Tsimiroro : Nouveaux forages de puits à partir du troisième trimestre

Madagascar Oil a annoncé la reprise de la production d’huile lourde à Tsimiroro au début du mois de mars. Après la remise en service des puits existants, le passage à la vitesse supérieure est également annoncé avec le forage de nouveaux puits de production.
Lors de l’annonce de la reprise de la production d’huile lourde par Madagascar Oil, son nouvel administrateur général, Yanto Sianipar, a déclaré que les 25 puits déjà existants sur le site d’exploitation de Tsimiroro seraient remis en service, dont 19 déjà dédiés à la production et 6 autres pour l’injection de vapeur, actuellement en cours de reconversion. Ces puits existants devraient produire 300 barils par jour.Il convient de rappeler que ces puits ont été utilisés lors du projet pilote, qui a pris fin en 2016, au cours duquel Madagascar Oil a rempli ses cuves de stockage. Ce stock est d’ailleurs commercialisé depuis juillet 2022 et sert à l’approvisionnement de nombreuses sociétés privées, de la capitale à Antsirabe, jusqu’à Antsiranana, qui produisent leur propre électricité.
Nouvelle étape
Yanto Sianipar a également déclaré, lors de cette annonce, que 150 nouveaux puits seraient mis en service afin de porter la production à 3 000 barils par jour à un horizon de 24 mois.
Ces nouveaux puits feront l’objet de nouveaux forages et, selon des sources informées, cette phase d’expansion devrait commencer au troisième trimestre 2026.Il s’agit d’une nouvelle étape dans l’histoire de l’huile lourde de Tsimiroro et d’un signal tangible de la reprise et de l’expansion du développement de cette réserve, longtemps suspendue aux cours du pétrole conventionnel sur le marché international, ainsi qu’aux différents facteurs influençant directement la viabilité économique de son exploitation.
Le forage de ces 150 nouveaux puits nécessitera des investissements importants, qui n’ont pas encore été communiqués par Madagascar Oil.

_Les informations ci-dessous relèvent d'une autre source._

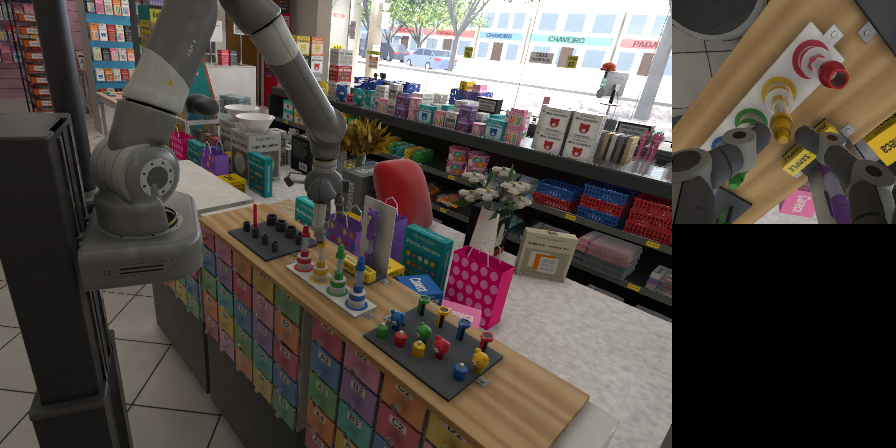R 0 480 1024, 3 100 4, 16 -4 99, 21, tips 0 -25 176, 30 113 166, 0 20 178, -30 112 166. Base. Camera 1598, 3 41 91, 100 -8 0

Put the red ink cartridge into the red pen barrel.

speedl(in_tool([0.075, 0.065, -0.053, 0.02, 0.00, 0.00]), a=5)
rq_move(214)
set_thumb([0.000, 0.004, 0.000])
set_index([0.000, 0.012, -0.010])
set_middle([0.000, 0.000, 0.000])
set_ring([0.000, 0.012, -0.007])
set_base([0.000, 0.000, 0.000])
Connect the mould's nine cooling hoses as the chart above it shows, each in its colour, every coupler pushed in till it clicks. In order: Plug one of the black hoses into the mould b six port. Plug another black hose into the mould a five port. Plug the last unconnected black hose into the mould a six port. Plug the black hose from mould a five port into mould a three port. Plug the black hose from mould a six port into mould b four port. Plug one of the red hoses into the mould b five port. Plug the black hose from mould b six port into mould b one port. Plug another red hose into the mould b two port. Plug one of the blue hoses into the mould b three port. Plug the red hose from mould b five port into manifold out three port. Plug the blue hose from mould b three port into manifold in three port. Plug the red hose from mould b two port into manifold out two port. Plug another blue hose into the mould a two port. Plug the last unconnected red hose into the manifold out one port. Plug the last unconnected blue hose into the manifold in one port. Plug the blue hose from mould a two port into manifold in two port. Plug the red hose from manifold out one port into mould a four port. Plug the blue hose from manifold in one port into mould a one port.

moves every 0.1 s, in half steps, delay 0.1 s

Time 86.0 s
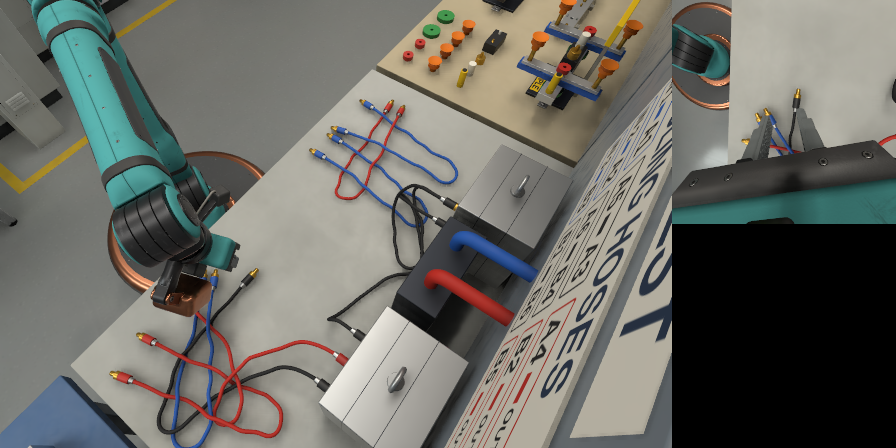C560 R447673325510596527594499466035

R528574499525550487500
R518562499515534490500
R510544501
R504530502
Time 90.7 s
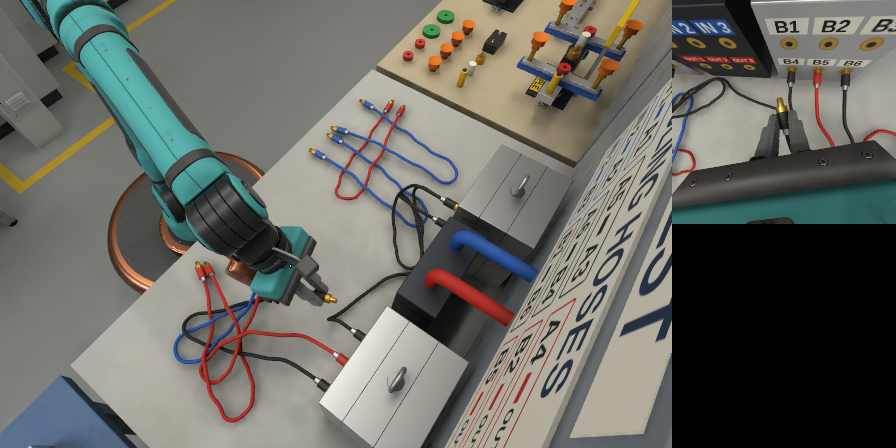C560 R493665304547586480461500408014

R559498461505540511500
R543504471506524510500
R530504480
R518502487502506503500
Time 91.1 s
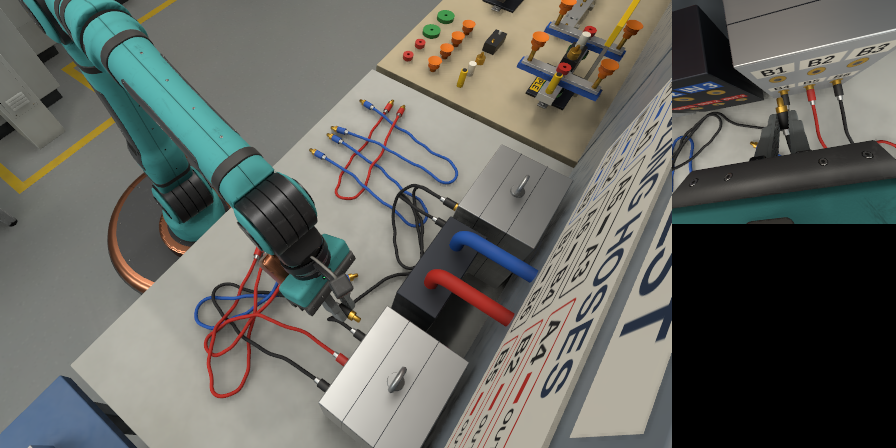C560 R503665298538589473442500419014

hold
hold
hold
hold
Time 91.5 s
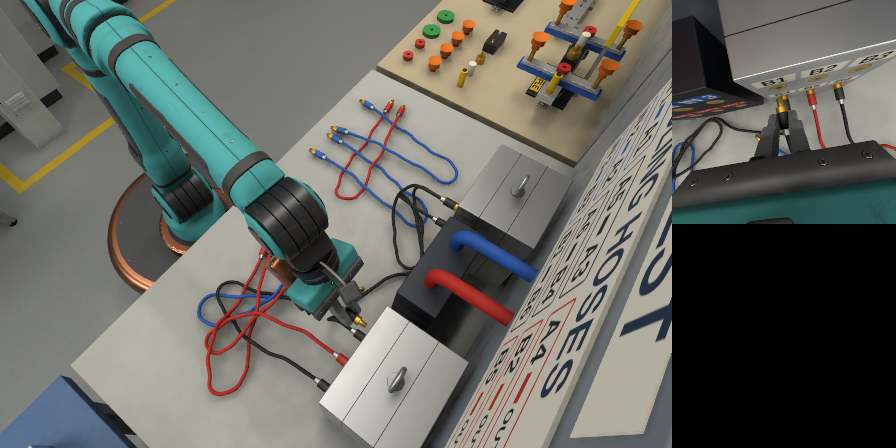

Un spécialiste du secteur pétrolier amont évalue cet investissement à plusieurs dizaines de millions de dollars et souligne que les conditions de facilitation douanière, octroyées par le Code pétrolier pour l’importation des équipements lourds destinés à ce type de projet, aideront l’exploitant à accélérer l’expansion de Tsimiroro.
Meilleur rendement
L’huile lourde de Tsimiroro est reconnue pour sa qualité, notamment une teneur en soufre relativement faible. Cette caractéristique offre aux entreprises utilisatrices non seulement un meilleur rendement dans leur production d’électricité, mais aussi des coûts d’entretien significativement réduits.
Il est indéniable que la relance de Tsimiroro constitue une bonne nouvelle, notamment pour réduire notre dépendance aux importations d’huile lourde, dont les grands groupes de production d’électricité ont besoin. À ce titre, la JIRAMA ne peut que bénéficier d’une source d’approvisionnement locale, potentiellement bien moins coûteuse.